What progressives can learn from France's straight-talking communists

2 April 2022

9:58 PM

2 April 2022

9:58 PM

The latest poll has France’s socialist candidate Anne Hidalgo on 1.5 per cent. This is the party that won the presidential election a decade ago. Britain’s Labour party should look at the French socialists and be very afraid. This is what happens when a political party turns its back on its core electorate and instead panders to pet progressive policies, such as whether a woman can have a penis.

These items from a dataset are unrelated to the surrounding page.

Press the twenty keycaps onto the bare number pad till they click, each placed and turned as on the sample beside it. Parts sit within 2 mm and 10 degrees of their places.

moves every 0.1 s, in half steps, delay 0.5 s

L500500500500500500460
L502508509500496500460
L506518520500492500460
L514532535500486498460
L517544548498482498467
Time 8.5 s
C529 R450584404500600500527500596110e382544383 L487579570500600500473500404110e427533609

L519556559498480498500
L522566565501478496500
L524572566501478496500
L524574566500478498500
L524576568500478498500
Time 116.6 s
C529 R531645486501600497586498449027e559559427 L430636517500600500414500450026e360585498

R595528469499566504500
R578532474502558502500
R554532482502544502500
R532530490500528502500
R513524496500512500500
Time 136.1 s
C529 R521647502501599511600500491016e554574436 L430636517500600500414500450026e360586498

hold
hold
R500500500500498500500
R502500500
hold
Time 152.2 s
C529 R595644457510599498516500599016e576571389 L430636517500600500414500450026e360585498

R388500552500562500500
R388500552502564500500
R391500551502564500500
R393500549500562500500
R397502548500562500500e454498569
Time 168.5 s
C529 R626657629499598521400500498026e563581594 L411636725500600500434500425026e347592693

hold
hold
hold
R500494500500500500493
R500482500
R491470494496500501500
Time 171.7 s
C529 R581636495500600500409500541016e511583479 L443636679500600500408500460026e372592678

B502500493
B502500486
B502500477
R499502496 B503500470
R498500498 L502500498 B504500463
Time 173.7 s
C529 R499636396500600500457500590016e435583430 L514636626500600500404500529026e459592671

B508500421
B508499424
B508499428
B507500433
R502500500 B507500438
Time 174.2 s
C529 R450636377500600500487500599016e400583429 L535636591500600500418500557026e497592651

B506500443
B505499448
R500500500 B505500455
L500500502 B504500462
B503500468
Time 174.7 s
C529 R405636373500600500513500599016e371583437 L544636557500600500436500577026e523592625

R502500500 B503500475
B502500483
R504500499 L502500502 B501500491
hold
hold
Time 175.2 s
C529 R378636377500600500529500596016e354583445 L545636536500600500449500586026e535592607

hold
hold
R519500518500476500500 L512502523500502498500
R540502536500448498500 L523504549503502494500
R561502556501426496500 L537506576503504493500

Things have become so bad for Hidalgo that she now trails Fabien Roussel of the French Communist party. Named in honour of Colonel Fabien, a communist hero of the resistance in the second world war, Roussel caused a kerfuffle in January when he declared in an interview that ‘good wine, good meat, good cheese, for me this is French gastronomy’.

For millions of other French, too, Monsieur Roussel. But not the joyless fanatics, mainly middle-class metropolitan types who this century have seized control of the British and French left. They accused Roussel of trivialising alcoholism, promoting meat-eating and overlooking Muslims.

There is a reason why Roussel, polling at 4 per cent, is ahead of Hidalgo in the polls, and only just behind the Green candidate, Yannick Jadot, who had high hopes of making an impression in the presidential election. It’s because Roussel speaks openly and not in an echo chamber.

That explains why Jadot is not doing as well as the Greens expected. Though he is among the more reasonable and open-minded environmentalists, he is undoubtedly suffering from the antics of many within his party, like the Lyon mayor who last year banned meat from school canteens or the mayor of Bordeaux who sees Christmas trees as a threat to society. Voters gave the Greens a chance in the municipal elections of 2020. They now realise their mistake. ‘We don’t understand it,’ said one of Jadot’s campaign team last week. ‘We have a good candidate, serious, honest, solid, with a coherent programme. But it’s not working.’

Roussel, on the other hand, has developed a knack for winding up the woke. Earlier this year he described Islamism ‘as a fascism’ and said France must not give an inch in the battle to eradicate the ideology. He has also spoken out against anti-police sentiment, popular among some on the left, and spoken up for the idea of free speech as championed by Charlie Hebdo. These declarations have made him a figure of hate for many progressives. There is also undoubtedly an element of snobbery to their disdain; most French progressives, like their British counterparts, consider themselves sophisticated city dwellers; Roussel is from the northern industrial town of Béthune and that, combined with his meat-eating, makes him beyond the pale.

But he’s more popular than Hidalgo, the mayor of Paris since 2014. In that time she has waged war against cars, forcing them out of the city and welcoming thousands of bicycles and electric scooters, the bane of many people’s lives. It’s not just that. Paris has become dirty, decrepit and dangerous, overrun with rats and drug dealers. One of the most popular social media memes of 2021 was #saccageparis (trashed Paris) where users uploaded photos of their city to show just how ailing it was.

Hidalgo’s poll rating is likely to drop even further in the coming days as Parisians feel the effect of another progressive policy. As of this week, heated terraces are banned in the French capital, as Paris continues to shift to a low-carbon economy. Admittedly, this is not Hidalgo’s doing, it is a government initiative announced by ecology minister Barbara Pompili in the summer of 2020. ‘What’s at stake is ending ecologically aberrant practices that lead to totally unjustified energy consumption,’ declared Pompili, a member of the Greens until she deserted to Emmanuel Macron in 2017.

Heated terraces have been popular in France since indoor smoking was prohibited in 2008, but over the years they have come to upset the likes of Pompili. It’s claimed that heating a café terrace for a day is equivalent to driving 350km in a car, not that many in France can afford to drive such a distance these days given the soaring price of petrol.

The progressives are happy to see the back of heaters but café owners and restauranteurs are fuming. ‘It’s always us, the small businesses, who pay the bill for others,’ complained Stéphane Malet, who runs a restaurant in the capital. ‘There are thousands of private jets in the air every day, just for a few, they have more means than us to make an effort, to take a train or drive an electric car.’ One of those with a passion for private jets, according to the French media, is Prime Minister Jean Castex despite regularly flaunting his green credentials.

The heating ban comes into effect on the day the weather in Paris takes a severe turn for the worse. It was 22 degrees in the capital at the start of the week but snow hit the city by the end of the week. The only comfort for Parisians as they sit on the café terraces is that the presidential ambitions of the country’s progressives have turned just as cold.